Sam Boyd CampbellMC
- Full name: Samuel Burnside Boyd Campbell
- Born: 29 June 1889 Cuddapah, British India
- Died: 28 February 1971 (aged 81) Ballycastle, County Antrim, Northern Ireland
- School: Foyle College
- University: University of Edinburgh
- Occupation(s): Medical doctor

Rugby union career
- Position(s): Forward

International career
- Years: Team / Apps / (Points)
- 1911–13: Ireland / 12 / (0)

= Sam Boyd Campbell =

Irish rugby union player

Samuel Burnside Boyd Campbell (29 June 1889 — 28 February 1971) was an Irish international rugby union player.
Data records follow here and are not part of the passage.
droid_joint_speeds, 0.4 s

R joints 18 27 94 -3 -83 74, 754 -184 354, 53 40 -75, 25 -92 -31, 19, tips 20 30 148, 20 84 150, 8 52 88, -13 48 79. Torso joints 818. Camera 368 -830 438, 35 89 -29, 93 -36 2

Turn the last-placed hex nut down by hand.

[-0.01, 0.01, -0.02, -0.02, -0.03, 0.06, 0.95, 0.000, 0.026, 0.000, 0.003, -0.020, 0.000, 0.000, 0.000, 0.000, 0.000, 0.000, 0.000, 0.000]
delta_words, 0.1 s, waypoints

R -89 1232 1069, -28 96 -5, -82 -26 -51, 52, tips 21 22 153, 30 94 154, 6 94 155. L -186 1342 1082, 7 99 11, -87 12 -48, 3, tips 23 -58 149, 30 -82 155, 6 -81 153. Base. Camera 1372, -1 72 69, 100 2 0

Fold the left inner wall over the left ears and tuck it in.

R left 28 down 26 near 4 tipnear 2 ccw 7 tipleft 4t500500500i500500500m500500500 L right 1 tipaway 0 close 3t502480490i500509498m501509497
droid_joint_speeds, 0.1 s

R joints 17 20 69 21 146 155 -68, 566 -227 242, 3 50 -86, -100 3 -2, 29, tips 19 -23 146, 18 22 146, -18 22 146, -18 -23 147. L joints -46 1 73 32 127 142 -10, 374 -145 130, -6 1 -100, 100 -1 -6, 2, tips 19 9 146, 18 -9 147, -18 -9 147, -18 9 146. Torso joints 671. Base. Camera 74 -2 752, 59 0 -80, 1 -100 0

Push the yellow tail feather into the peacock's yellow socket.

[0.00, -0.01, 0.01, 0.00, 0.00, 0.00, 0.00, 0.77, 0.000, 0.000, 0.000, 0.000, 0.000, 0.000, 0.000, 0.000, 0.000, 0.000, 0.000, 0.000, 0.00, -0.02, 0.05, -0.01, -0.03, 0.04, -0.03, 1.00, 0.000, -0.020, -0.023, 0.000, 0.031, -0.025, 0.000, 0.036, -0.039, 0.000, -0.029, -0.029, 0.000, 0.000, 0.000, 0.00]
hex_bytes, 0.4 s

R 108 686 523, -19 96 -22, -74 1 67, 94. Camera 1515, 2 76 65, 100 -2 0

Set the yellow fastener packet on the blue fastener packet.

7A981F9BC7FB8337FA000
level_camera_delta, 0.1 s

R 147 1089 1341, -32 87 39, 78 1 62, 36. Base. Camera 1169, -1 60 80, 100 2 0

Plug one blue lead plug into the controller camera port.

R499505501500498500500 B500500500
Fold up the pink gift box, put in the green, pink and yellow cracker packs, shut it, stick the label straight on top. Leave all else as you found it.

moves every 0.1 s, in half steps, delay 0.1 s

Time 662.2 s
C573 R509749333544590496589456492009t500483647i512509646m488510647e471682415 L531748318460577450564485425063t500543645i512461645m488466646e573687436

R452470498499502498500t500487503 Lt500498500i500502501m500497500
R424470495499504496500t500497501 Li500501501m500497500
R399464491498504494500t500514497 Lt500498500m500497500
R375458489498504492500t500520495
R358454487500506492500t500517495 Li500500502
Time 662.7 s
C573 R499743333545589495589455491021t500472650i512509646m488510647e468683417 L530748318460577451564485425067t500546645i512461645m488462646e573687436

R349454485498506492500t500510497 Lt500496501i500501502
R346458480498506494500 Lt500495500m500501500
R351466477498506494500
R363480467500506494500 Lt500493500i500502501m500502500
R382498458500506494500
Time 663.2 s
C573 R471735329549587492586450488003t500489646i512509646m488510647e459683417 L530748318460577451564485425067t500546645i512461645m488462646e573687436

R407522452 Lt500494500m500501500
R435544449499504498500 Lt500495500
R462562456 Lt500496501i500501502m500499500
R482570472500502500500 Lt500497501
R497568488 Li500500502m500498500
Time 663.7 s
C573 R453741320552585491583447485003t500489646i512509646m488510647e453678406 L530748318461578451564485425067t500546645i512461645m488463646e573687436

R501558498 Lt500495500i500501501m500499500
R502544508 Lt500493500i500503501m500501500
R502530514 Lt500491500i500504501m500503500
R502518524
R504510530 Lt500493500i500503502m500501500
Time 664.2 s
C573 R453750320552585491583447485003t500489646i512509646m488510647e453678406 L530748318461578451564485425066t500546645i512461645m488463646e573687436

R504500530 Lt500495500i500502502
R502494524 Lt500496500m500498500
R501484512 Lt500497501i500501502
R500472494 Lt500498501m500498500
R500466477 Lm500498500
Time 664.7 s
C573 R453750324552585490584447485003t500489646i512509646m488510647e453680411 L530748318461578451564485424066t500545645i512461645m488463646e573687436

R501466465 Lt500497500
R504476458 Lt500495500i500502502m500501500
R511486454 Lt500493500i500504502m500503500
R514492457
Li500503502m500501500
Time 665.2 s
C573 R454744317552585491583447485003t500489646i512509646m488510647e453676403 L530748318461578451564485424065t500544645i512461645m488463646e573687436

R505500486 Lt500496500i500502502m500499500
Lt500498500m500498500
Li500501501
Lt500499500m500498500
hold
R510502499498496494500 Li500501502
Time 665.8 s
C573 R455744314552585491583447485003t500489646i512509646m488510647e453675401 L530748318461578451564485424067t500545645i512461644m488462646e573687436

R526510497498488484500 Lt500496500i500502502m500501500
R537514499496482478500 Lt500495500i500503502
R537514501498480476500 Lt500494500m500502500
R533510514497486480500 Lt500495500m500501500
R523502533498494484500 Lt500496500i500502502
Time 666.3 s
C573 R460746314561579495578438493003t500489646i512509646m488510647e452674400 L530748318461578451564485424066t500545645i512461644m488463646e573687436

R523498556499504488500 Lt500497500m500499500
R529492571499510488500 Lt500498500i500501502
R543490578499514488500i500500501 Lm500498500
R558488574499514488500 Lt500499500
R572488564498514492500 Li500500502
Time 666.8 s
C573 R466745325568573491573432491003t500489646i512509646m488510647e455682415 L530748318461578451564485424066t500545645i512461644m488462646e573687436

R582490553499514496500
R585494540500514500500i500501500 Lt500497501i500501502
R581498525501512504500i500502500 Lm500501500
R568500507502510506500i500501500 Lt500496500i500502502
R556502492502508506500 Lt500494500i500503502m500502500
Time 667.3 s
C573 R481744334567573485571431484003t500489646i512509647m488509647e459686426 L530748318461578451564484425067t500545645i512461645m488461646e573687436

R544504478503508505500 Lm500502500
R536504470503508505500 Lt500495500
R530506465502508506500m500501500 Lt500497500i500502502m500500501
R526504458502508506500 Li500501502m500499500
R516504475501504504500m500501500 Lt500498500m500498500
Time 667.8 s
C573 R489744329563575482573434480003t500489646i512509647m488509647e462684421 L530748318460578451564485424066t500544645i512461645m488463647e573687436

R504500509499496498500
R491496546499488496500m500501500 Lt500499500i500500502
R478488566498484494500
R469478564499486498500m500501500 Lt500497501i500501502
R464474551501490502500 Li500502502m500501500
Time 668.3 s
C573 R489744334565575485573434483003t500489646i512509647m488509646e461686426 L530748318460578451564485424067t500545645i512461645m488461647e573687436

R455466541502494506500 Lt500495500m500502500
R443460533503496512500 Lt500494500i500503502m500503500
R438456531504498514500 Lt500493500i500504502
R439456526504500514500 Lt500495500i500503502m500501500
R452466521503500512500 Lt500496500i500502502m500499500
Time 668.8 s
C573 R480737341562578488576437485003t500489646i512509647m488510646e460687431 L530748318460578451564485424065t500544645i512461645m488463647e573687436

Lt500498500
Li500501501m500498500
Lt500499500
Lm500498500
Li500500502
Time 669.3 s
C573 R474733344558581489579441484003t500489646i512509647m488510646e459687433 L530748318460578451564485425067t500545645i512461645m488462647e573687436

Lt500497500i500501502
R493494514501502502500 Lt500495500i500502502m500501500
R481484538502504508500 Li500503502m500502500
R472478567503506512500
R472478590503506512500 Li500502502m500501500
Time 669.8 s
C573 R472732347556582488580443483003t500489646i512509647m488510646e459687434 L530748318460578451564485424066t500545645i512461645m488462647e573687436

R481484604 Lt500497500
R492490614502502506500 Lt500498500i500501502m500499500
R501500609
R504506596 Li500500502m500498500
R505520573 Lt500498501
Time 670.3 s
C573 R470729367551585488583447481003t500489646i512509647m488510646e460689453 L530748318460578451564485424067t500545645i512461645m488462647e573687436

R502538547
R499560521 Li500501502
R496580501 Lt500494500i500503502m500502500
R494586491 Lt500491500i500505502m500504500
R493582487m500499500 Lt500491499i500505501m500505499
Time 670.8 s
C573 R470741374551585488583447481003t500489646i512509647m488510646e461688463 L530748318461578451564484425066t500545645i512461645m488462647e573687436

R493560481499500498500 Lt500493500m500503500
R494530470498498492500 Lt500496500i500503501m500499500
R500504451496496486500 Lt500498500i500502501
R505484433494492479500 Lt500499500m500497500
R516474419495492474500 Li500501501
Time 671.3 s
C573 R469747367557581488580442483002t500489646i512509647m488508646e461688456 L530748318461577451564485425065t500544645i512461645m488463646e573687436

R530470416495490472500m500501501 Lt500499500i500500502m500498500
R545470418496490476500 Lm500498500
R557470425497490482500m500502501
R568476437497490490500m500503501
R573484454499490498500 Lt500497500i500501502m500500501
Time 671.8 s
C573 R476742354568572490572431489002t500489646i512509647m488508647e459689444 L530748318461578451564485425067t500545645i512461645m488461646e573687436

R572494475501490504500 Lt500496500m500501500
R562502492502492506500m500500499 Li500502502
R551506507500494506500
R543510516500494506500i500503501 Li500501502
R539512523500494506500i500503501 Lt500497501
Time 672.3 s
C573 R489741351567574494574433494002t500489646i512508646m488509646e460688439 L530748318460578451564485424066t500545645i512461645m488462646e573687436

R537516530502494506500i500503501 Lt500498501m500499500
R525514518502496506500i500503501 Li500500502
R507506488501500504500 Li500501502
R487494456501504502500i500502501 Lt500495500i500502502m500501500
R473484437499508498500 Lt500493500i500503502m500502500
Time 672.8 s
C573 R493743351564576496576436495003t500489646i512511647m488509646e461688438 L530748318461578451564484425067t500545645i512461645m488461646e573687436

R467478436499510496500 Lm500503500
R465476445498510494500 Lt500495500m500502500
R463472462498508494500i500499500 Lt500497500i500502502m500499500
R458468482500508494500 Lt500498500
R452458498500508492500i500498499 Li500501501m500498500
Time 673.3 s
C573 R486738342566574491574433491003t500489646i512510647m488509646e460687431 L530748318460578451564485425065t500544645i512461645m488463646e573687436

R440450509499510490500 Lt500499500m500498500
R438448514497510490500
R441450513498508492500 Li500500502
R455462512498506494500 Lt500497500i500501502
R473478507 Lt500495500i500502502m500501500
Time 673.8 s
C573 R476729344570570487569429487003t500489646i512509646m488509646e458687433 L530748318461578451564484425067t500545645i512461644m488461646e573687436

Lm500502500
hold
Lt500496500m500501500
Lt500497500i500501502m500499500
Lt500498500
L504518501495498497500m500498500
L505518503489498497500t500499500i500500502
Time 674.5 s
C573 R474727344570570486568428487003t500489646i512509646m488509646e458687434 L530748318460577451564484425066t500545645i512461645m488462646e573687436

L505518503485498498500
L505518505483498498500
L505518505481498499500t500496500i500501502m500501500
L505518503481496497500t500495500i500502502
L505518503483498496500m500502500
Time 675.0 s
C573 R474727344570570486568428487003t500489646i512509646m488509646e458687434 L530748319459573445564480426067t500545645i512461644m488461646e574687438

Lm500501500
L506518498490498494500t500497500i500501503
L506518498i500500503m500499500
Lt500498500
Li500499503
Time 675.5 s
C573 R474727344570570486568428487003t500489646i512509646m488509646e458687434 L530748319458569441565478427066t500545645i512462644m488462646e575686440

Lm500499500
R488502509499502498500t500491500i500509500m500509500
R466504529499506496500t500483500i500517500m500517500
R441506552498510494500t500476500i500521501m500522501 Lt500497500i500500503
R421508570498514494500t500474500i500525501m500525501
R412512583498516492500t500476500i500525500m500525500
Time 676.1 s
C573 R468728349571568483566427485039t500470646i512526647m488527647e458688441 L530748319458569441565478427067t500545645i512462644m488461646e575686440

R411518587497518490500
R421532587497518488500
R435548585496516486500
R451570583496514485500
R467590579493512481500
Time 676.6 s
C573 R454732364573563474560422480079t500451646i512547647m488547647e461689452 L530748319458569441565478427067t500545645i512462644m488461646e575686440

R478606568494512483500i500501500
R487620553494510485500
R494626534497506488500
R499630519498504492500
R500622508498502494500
Born in British India, Campbell was the son of Irish Presbyterian missionaries and attended Foyle College in Derry, followed by medical studies at the University of Edinburgh.

Campbell gained 12 Ireland caps as a forward between 1911 and 1913.

In World War I, Campbell volunteered with the 36th Ulster Division and was attached to the 108th Field Ambulance of the Royal Army Medical Corps. He was involved in the Battle of the Somme and earned a Military Cross in 1918.

Campbell was a professor of medicine at Queen's University Belfast and a consultant physician to Royal Victoria Hospital. He retired to Ballycastle, County Antrim, in 1954.